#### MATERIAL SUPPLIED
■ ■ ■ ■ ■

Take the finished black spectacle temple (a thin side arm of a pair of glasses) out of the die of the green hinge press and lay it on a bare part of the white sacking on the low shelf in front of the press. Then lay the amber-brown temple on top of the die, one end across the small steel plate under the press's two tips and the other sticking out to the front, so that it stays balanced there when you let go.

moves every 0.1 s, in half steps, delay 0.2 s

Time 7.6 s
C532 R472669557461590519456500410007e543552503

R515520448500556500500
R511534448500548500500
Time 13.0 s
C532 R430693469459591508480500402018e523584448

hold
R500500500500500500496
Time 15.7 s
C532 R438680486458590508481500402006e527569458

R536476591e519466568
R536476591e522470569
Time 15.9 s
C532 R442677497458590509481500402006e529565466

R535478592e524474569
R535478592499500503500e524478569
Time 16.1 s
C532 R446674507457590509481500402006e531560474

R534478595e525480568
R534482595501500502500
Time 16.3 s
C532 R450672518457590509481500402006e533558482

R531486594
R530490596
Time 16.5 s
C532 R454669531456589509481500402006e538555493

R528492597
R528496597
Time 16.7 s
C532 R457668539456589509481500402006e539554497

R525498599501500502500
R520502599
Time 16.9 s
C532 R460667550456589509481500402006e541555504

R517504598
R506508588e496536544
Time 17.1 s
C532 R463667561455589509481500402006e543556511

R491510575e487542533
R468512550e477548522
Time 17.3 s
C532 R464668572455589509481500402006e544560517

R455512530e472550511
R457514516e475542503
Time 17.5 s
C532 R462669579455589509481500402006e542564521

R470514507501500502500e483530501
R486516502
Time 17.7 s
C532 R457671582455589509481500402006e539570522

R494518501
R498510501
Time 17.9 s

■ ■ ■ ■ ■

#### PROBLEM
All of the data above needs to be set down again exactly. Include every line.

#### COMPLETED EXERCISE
Take the finished black spectacle temple (a thin side arm of a pair of glasses) out of the die of the green hinge press and lay it on a bare part of the white sacking on the low shelf in front of the press. Then lay the amber-brown temple on top of the die, one end across the small steel plate under the press's two tips and the other sticking out to the front, so that it stays balanced there when you let go.

moves every 0.1 s, in half steps, delay 0.2 s

Time 7.6 s
C532 R472669557461590519456500410007e543552503

R515520448500556500500
R511534448500548500500
Time 13.0 s
C532 R430693469459591508480500402018e523584448

hold
R500500500500500500496
Time 15.7 s
C532 R438680486458590508481500402006e527569458

R536476591e519466568
R536476591e522470569
Time 15.9 s
C532 R442677497458590509481500402006e529565466

R535478592e524474569
R535478592499500503500e524478569
Time 16.1 s
C532 R446674507457590509481500402006e531560474

R534478595e525480568
R534482595501500502500
Time 16.3 s
C532 R450672518457590509481500402006e533558482

R531486594
R530490596
Time 16.5 s
C532 R454669531456589509481500402006e538555493

R528492597
R528496597
Time 16.7 s
C532 R457668539456589509481500402006e539554497

R525498599501500502500
R520502599
Time 16.9 s
C532 R460667550456589509481500402006e541555504

R517504598
R506508588e496536544
Time 17.1 s
C532 R463667561455589509481500402006e543556511

R491510575e487542533
R468512550e477548522
Time 17.3 s
C532 R464668572455589509481500402006e544560517

R455512530e472550511
R457514516e475542503
Time 17.5 s
C532 R462669579455589509481500402006e542564521

R470514507501500502500e483530501
R486516502
Time 17.7 s
C532 R457671582455589509481500402006e539570522

R494518501
R498510501
Time 17.9 s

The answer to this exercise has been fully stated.